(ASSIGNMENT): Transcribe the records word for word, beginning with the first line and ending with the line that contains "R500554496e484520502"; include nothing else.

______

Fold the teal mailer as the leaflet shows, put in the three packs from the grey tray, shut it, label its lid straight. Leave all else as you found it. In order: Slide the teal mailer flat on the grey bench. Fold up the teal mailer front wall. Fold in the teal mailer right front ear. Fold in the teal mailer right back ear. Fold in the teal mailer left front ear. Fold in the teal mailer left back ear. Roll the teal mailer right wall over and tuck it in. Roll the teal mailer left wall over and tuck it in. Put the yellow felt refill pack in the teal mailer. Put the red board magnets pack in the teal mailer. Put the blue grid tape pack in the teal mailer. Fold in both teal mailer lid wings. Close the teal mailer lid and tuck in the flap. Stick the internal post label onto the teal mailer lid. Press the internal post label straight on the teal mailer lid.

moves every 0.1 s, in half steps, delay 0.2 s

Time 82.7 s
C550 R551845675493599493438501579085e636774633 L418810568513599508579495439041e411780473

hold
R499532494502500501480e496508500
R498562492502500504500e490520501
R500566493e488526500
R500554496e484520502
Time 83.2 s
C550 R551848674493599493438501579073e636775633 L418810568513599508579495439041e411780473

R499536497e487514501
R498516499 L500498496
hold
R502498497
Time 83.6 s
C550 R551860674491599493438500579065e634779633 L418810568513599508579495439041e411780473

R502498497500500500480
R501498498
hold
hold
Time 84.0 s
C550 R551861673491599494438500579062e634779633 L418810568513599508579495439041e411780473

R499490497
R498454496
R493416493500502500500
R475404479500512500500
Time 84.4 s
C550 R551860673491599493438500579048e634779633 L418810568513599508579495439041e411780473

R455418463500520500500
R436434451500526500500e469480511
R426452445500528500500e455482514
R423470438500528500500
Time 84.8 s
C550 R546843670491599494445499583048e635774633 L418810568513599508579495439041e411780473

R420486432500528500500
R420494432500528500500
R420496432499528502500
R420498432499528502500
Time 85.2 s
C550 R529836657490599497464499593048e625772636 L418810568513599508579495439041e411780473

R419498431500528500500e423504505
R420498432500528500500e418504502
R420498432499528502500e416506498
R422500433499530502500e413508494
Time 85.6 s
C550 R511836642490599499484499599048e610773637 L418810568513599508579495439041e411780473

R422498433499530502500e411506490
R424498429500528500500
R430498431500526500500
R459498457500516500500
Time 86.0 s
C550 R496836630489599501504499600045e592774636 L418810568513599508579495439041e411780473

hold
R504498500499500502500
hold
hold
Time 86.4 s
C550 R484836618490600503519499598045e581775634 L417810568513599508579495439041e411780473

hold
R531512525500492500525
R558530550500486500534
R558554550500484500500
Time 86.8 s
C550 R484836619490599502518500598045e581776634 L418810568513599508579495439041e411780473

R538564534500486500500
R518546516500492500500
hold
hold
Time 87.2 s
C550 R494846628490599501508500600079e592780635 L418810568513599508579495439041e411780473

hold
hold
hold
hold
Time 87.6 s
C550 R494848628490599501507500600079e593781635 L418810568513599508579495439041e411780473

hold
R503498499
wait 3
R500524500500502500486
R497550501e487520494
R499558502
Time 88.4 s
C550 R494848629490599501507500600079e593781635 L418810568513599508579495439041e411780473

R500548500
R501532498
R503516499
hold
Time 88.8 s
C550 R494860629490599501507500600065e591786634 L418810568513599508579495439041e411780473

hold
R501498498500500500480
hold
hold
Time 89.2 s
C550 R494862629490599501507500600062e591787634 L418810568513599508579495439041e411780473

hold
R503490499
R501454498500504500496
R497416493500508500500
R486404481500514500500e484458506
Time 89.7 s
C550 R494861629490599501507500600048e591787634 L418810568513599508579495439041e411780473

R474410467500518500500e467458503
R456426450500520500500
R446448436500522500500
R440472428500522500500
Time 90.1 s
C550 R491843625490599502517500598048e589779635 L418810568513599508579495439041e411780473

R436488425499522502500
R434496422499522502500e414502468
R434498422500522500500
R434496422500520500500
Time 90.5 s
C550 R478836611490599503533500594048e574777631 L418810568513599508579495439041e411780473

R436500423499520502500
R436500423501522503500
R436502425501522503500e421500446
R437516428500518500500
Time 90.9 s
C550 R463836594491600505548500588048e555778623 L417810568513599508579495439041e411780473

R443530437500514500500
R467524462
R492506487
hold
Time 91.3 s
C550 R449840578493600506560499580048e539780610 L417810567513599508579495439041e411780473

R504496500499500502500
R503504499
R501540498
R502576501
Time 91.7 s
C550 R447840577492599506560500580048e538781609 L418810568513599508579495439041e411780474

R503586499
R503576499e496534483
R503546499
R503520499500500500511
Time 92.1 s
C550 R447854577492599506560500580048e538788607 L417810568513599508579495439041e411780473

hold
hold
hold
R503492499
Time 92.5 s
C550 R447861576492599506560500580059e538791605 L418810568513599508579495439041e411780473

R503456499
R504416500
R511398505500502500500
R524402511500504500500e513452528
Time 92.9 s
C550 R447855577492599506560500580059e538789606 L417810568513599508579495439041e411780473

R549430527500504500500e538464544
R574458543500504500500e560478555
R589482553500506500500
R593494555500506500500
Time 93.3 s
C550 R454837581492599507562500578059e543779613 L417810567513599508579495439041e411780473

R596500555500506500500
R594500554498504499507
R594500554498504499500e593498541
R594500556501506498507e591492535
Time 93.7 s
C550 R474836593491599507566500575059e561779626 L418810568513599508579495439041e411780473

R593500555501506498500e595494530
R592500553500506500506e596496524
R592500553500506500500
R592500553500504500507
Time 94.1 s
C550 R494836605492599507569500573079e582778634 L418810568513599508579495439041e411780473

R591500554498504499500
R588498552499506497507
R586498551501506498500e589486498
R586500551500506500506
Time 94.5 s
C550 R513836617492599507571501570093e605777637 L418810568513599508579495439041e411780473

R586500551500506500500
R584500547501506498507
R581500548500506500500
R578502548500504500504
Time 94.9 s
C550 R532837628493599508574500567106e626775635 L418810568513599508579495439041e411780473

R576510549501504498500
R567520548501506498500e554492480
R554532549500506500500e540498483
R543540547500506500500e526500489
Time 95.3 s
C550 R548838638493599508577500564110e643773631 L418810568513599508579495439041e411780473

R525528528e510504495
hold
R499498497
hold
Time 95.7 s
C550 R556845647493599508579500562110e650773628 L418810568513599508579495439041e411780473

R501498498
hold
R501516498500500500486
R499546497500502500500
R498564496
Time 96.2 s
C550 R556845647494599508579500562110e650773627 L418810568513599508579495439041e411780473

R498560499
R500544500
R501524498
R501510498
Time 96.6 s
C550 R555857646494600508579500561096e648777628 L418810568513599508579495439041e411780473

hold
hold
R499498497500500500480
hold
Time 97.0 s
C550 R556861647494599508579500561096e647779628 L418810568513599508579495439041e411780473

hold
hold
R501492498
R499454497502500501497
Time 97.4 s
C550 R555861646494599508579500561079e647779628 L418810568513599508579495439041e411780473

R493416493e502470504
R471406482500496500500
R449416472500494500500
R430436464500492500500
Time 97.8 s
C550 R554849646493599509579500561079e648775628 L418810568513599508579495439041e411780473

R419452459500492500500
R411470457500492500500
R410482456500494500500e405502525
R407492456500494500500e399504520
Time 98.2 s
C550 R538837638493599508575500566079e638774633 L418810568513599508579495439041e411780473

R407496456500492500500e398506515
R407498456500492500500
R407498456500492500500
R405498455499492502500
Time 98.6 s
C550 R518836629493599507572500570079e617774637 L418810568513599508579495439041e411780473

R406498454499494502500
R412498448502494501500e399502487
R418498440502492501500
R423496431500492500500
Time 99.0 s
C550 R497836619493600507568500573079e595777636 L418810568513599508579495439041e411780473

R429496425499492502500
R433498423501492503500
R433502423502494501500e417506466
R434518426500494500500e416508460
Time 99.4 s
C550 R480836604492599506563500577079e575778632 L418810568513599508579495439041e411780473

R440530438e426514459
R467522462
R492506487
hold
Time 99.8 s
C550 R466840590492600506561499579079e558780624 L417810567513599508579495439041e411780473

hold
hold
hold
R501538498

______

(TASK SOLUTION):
Fold the teal mailer as the leaflet shows, put in the three packs from the grey tray, shut it, label its lid straight. Leave all else as you found it. In order: Slide the teal mailer flat on the grey bench. Fold up the teal mailer front wall. Fold in the teal mailer right front ear. Fold in the teal mailer right back ear. Fold in the teal mailer left front ear. Fold in the teal mailer left back ear. Roll the teal mailer right wall over and tuck it in. Roll the teal mailer left wall over and tuck it in. Put the yellow felt refill pack in the teal mailer. Put the red board magnets pack in the teal mailer. Put the blue grid tape pack in the teal mailer. Fold in both teal mailer lid wings. Close the teal mailer lid and tuck in the flap. Stick the internal post label onto the teal mailer lid. Press the internal post label straight on the teal mailer lid.

moves every 0.1 s, in half steps, delay 0.2 s

Time 82.7 s
C550 R551845675493599493438501579085e636774633 L418810568513599508579495439041e411780473

hold
R499532494502500501480e496508500
R498562492502500504500e490520501
R500566493e488526500
R500554496e484520502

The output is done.